Regression analysis

Table of Contents:

Regression analysis


Having learnt about bivariate data, scatter plots and correlation in our last section, our topic of today will be focused on using all three of these concepts to study a method for estimation of data called regression analysis.

What is regression analysis


Remember that correlation is the relationship between the two variables in a bivariate data set which depends on the behaviour shown by the variables and their probable dependency on one another? Well, regression analysis makes use of this by looking into the dependency of one variable with the other and the produced effect on the scatter plot where these two variables are represented; therefore, scatter plots, correlation and regression analysis go hand in hand and we will be using them throughout this lesson.

It is important to note that although we could simply define regression analysis as the estimation of our bivariate data, regression analysis is not exclusive of bivariate data! You can make a regression analysis on a multivariate set of data, or in other words, as long as you have more than one variable and these are related to each other by a certain dependency, you can make a regression analysis to make estimations of needed values. A regression analysis of a multivariate data set can be called a multivariate regression analysis if it meets certain conditions.

So, what is a regression analysis in simple words? Is a model that is constructed trying to represent, as precisely as possible, the relationship between two or more variables where one is an independent variable, and the other one is a dependent variable; furthermore, if many variables are involved in the data set, there is usually one dependent, and many independent variables; this process is called a multiple regression analysis and differs from the multivariate regression analysis mentioned above, where there are multiple dependant variables that share the independent variables. The regression analysis model is used to make estimations of data values not included in the set (either because they havent been calculated, or because they belong to ranges outside of the given one).
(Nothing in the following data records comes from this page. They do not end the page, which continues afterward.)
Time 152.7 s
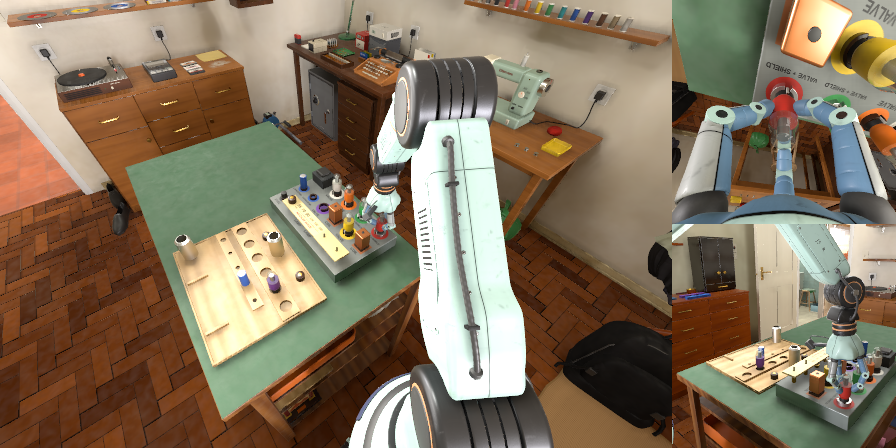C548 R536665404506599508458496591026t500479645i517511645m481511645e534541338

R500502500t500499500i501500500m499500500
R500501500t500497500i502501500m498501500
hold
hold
You may be wondering: how does regression analysis work then? Very simple! Having a measured data set, the values in the set are used to make a calculation of the best estimation of data points that are not present in our data set by looking at the proportion of one variable with the other, or at its behaviour with respect to the other. This way, regression analysis can estimate future values (those which are not present in the set because they are in the future timeline of the data, not only in a timeframe but in a numerical way too), past data values, or even values within the data points we already have.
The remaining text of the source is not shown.